Littletopia features fifteen galleries that include Red Truck Gallery, Thinkspace Gallery (Culver City, CA), Roq La Rue Gallery (Seattle, WA), La Luz De Jesus Gallery (Los Angeles, CA), Spoke Art (San Francisco, CA), Hashimoto Contemporary (San Francisco, CA), Copro Gallery (Santa Monica, CA), Ace Gallery (Los Angeles, CA), Fifty24MX (Mexico City, Mexico), Artists Republic 4 Tomorrow (Laguna Beach, CA), Estudio Antena (Vicente Lopez, Argentina), Corey Helford Gallery (Culver City, CA), Gauntlet Gallery (San Francisco, CA), Sloan Fine Art (NYC/LA), and Art Center College of Design (Pasadena, CA).

RED TRUCK GALLERY

One of the first objects that might have grabbed your attention at the Red Truck Gallery was the tentacle chandelier created by Philadelphia based artist/photographer, Adam Wallacavage.
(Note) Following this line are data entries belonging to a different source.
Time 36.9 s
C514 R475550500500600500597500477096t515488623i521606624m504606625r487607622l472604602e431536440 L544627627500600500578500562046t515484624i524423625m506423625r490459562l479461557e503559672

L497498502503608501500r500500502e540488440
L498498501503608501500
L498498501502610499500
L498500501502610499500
Adam trained himself in the art of traditional ornamental plastering but did not take a traditional route. The mesmeric creatures of the deep waters swam into his imagination and inspired him to create the octopus chandeliers that he has become so famous for. Adam’s porcelain creatures have illuminated the spaces of galleries around the world from San Paolo to New York and has graced the pages of magazines such as TIME.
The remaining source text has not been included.